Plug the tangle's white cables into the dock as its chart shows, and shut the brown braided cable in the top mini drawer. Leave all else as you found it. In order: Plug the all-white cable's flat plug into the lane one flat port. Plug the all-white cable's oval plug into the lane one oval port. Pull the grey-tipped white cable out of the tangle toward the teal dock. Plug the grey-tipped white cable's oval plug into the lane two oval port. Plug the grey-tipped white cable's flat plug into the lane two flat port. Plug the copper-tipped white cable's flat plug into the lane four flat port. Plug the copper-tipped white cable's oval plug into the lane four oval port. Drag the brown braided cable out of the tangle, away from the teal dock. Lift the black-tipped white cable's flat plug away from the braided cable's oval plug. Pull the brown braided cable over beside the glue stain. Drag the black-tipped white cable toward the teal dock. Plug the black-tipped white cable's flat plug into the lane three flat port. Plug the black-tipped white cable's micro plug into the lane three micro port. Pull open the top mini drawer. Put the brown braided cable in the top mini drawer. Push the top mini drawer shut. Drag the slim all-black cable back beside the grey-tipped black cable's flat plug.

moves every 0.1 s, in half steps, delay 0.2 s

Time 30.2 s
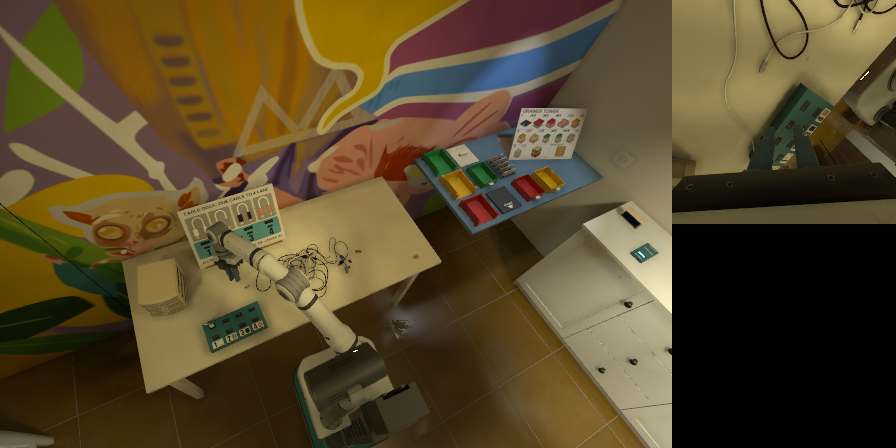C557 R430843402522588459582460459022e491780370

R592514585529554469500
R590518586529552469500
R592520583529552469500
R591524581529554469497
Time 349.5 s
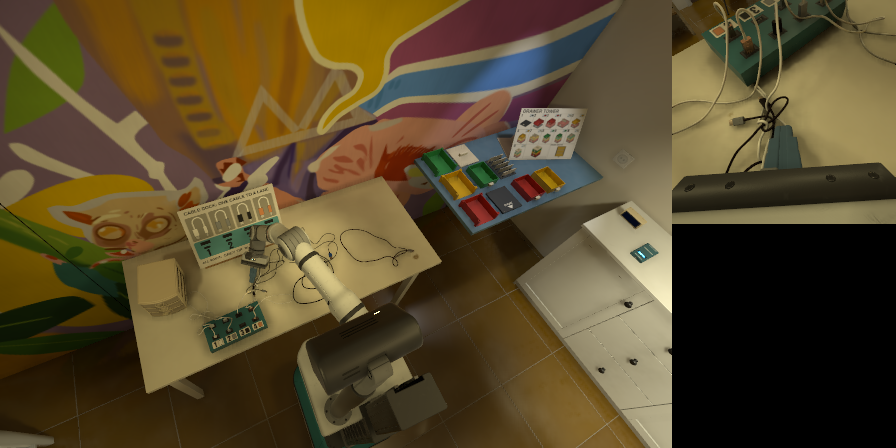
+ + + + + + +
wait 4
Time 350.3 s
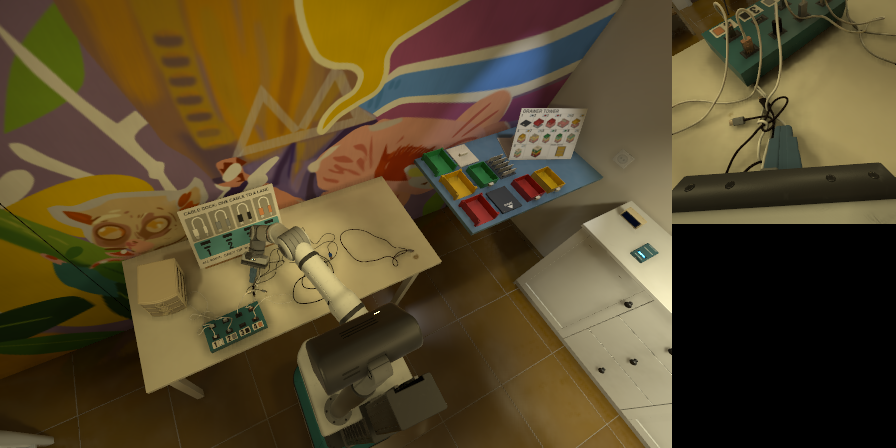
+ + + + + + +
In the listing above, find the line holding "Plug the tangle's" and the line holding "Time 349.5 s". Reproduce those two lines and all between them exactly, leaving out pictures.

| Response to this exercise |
Plug the tangle's white cables into the dock as its chart shows, and shut the brown braided cable in the top mini drawer. Leave all else as you found it. In order: Plug the all-white cable's flat plug into the lane one flat port. Plug the all-white cable's oval plug into the lane one oval port. Pull the grey-tipped white cable out of the tangle toward the teal dock. Plug the grey-tipped white cable's oval plug into the lane two oval port. Plug the grey-tipped white cable's flat plug into the lane two flat port. Plug the copper-tipped white cable's flat plug into the lane four flat port. Plug the copper-tipped white cable's oval plug into the lane four oval port. Drag the brown braided cable out of the tangle, away from the teal dock. Lift the black-tipped white cable's flat plug away from the braided cable's oval plug. Pull the brown braided cable over beside the glue stain. Drag the black-tipped white cable toward the teal dock. Plug the black-tipped white cable's flat plug into the lane three flat port. Plug the black-tipped white cable's micro plug into the lane three micro port. Pull open the top mini drawer. Put the brown braided cable in the top mini drawer. Push the top mini drawer shut. Drag the slim all-black cable back beside the grey-tipped black cable's flat plug.

moves every 0.1 s, in half steps, delay 0.2 s

Time 30.2 s
C557 R430843402522588459582460459022e491780370

R592514585529554469500
R590518586529552469500
R592520583529552469500
R591524581529554469497
Time 349.5 s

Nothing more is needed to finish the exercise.